How will this week's climate announcement between the United States and Canada affect the global momentum on cutting greenhouse gas emissions? On today's The Cutting Edge, ClimateWire reporter Jean Chemnick discusses the next steps for the United States as U.S. EPA runs up against a tight timeline to move regulations to limit methane emissions from existing oil and gas operations.
Monica Trauzzi: Welcome to The Cutting Edge. How will this week's U.S.-Canada climate announcement impact the global momentum on reducing greenhouse gas emissions? ClimateWire's Jean Chemnick joins me. Jean, what were the most significant elements coming out of yesterday's announcement?
Jean Chemnick: Well, three of them were the fact that both countries are going to move forward on oil and gas methane, including existing oil and gas operations. Last year, EPA said that it would stop at new and modified oil and gas operations, so this is more than that. Then also there was a substantial Arctic component, including the idea of incorporating science and climate science into decisions about oil and gas development going forward in the Arctic in both countries. And then finally, the fact that both countries will put out their long-term decarbonization plans in the next year, which will mean that this White House, Obama's White House, writes that plan for 2050.
Monica Trauzzi: Without comprehensive policies to tackle climate change in either country, though, how strong is this agreement? I mean, of course here in the U.S., we have the Clean Power Plan, but that's been stayed. The Canadians are working on a plan, but there's nothing in place.

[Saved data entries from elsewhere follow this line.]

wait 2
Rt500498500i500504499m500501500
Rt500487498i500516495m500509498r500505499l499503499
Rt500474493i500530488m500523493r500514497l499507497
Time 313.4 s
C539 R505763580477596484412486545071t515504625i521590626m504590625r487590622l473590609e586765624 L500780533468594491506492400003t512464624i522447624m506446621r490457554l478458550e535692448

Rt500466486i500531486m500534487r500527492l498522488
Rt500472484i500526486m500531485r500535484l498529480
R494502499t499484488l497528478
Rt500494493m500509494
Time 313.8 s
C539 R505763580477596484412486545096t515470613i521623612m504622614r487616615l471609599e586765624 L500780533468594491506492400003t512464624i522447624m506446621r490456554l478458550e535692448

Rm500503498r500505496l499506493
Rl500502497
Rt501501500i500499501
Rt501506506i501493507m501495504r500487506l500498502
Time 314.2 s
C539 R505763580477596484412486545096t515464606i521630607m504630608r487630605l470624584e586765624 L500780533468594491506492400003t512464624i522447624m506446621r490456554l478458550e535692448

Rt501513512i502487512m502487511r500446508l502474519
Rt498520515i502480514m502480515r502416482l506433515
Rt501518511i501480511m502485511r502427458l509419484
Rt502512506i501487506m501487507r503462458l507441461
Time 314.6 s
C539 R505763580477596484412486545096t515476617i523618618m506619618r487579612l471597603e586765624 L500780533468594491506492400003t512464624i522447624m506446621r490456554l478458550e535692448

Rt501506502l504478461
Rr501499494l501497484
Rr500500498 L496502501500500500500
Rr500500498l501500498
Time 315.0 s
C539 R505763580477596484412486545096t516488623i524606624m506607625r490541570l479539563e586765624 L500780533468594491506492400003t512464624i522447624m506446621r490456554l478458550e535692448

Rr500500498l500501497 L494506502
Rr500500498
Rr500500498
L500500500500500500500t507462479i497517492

Jean Chemnick: Well, I mean, this does get at other items that are sort of not part of either agenda. I mean, the methane rules are part of Obama's Climate Action Plan, but they're kind of more than that and other things are cooperation between the two countries. They're things that probably will support the comprehensive plans in both countries, but that are not getting at the heart of those reductions.
Monica Trauzzi: EPA has indicated it will initiate the rulemaking process on the methane emissions rule next month. How challenging is the timeline given the amount of time the president has left in office?
Jean Chemnick: Well, what they said yesterday was that next month they were going to start collecting information from companies to inform a future rulemaking. EPA Administrator Gina McCarthy was very cagy about sort of what the timeline would be for that rulemaking. You know, she wouldn't even say necessarily that they would propose a rule, and of course it needs to be proposed and then finalized, and they only have nine-plus months in which to do it if they're going to do it under this administration. So that makes it very doubtful that they will create the rulemaking before Obama leaves office.
Monica Trauzzi: Senate EPW Chair Inhofe responded to the announcement saying the administration is grasping at straws as the president's Paris climate promise continues to fail and fall apart. How are folks on and off the Hill reacting to the announcement yesterday, and is there some truth to what Inhofe said, that the Paris pledge is somewhat vulnerable?
Jean Chemnick: Well, I mean, the news yesterday was this methane rule, the fact that EPA was sort of going to reverse course and start work on existing oil and gas development, which is a much wider scope of rule than they were talking about last year. And that was extremely upsetting to Republicans on the Hill, even some that are fairly moderate on these issues, because they say that the industry is already curbing its methane and it kind of highlights the fact that if this rule is not complete by the time Obama leaves office, which is likely, that it would not move forward under a Republican president. So that part of the plan is probably very vulnerable to a change in administration, but more broadly, of course a Republican could also walk back our involvement in the Paris climate deal, though Obama yesterday said again that that would damage U.S. credibility internationally because this is a big important agreement that was reached by 195 parties and it's something that's an important hallmark of what the U.S. has agreed to recently.
Monica Trauzzi: Lots of moving parts.
Jean Chemnick: Yes.
Monica Trauzzi: Thanks, Jean. Love your reporting as always.
Jean Chemnick: Thank you.
Monica Trauzzi: More Cutting Edge coming next Friday. We'll see you then.